Un altro personaggio nato su un percorso simile a quello di Di Pietro è De Magistris. Oggi in una lunga intervista sul “Fatto quotidiano” (a cura di Marco Lillo), parla di una ammucchiata già vista, e vuole indire a maggio una grande adunata per mettere insieme movimenti e partiti per dare vita ad un nuovo soggetto politico.

L’unico di questi soggetti, a parte Grillo, che considera defunti i vecchi partiti, ed in particolare il PD è Vendola, ma contraddittoriamente parla di eventuali alleanze con questo partito, come del resto fanno Di Pietro e De Magistris.

La verità di cui nessuno sembra tenere conto, anche se chiaramente evidente, è che il partito democratico e tutti i partitini alla sua sinistra, sono in mano a vecchie nomenklature che nemmeno le sconfitte più evidenti hanno spazzato via, e ciò impedisce qualsiasi rinnovamento e cambiamento di rotta.

Il principale impedimento alla elaborazione di un programma e di un partito unico della sinistra sono i dirigenti di questi partiti, dove il PD è un partito di centro, Rifondazione e PDCI, Ecologia e Libertà, sono entità che vivono di nostalgia e ideologia e lasciano senza rappresentanza parlamentare l’8-10% dell’elettorato.

Siccome è inutile chiedere a questi partiti di sciogliersi e lasciare finalmente libero il campo al formarsi di una entità politica antagonista, l’unico serio appello da fare è quello agli elettori, e proporre a loro, e non ai dirigenti del passato, un eventuale programma ed un eventuale leader.

Ma i partiti nuovi, i leader, la classe politica dirigente, possono nascere solo nel vivo delle lotte sociali: nel portare avanti la battaglia per il “salario sociale” per tutti i disoccupati, nella organizzazione dei referendum (contro il nucleare e la privatizzazione dell’acqua), nella battaglia sulla informazione per fare della RAI un vero servizio pubblico (con il direttore generale eletto dai cittadini-abbonati), abolendo le concentrazioni mediatiche (né la Rai, né un privato può possedere più di una rete nazionale), nel sostenere una nuova legge elettorale che preveda non solo il ripristino delle preferenze, ma anche la durata massima di due legislature del mandato parlamentare.

Dalla messa in cantiere di queste iniziative e dalle vittorie che si devono ottenere, si può realizzare una coesione politica, una nuova classe dirigente, e un partito veramente nuovo che valorizzi chi queste lotte ha guidato e vinto.

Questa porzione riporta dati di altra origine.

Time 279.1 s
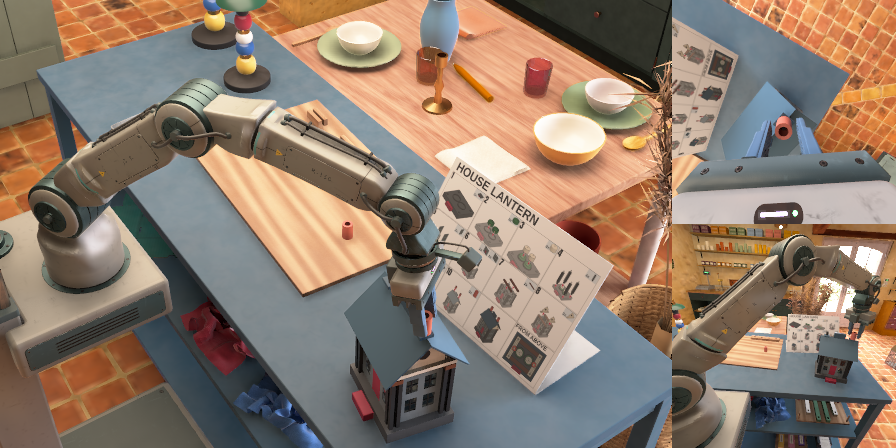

Questo è il metodo giusto.

Quanto alla sua applicazione, vi è la difficoltà della scarsa propensione, tutta italiana, a collaborare, e i capi facilmente si trasformano in galletti inamovibili e autoritari.

Purtroppo credo che la strada per battere la destra sia più ardua ed in salita di quanto molti pensino, perché siamo all’anno zero, e ci vogliono una nuova cultura e nuove regole, tutte da scrivere ed applicare.